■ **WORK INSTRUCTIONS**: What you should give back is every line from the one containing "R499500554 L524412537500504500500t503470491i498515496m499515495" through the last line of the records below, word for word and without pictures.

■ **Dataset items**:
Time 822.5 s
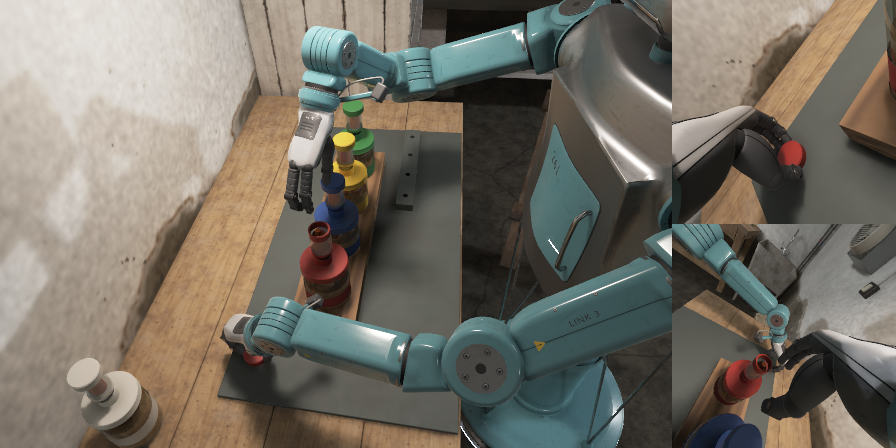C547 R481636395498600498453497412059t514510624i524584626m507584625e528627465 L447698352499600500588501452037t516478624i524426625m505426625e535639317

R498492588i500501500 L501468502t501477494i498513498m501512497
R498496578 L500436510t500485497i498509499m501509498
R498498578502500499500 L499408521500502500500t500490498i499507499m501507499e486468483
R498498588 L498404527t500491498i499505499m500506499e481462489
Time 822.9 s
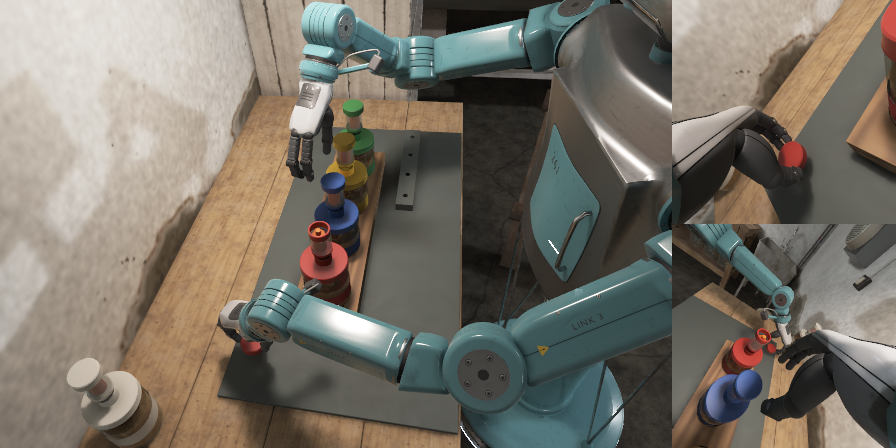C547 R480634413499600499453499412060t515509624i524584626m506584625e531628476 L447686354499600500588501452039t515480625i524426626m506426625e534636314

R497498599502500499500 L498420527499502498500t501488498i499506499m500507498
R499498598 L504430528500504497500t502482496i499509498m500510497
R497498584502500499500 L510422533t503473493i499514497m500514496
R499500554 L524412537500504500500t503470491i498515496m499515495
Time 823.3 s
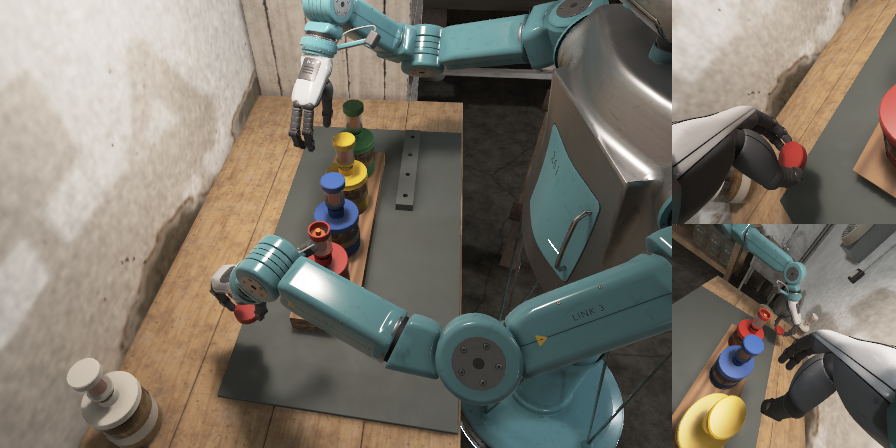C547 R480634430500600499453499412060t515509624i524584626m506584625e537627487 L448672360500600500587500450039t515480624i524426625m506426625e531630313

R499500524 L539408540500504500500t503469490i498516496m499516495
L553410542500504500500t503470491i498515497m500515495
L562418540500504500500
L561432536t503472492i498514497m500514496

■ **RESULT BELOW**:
R499500554 L524412537500504500500t503470491i498515496m499515495
Time 823.3 s
C547 R480634430500600499453499412060t515509624i524584626m506584625e537627487 L448672360500600500587500450039t515480624i524426625m506426625e531630313

R499500524 L539408540500504500500t503469490i498516496m499516495
L553410542500504500500t503470491i498515497m500515495
L562418540500504500500
L561432536t503472492i498514497m500514496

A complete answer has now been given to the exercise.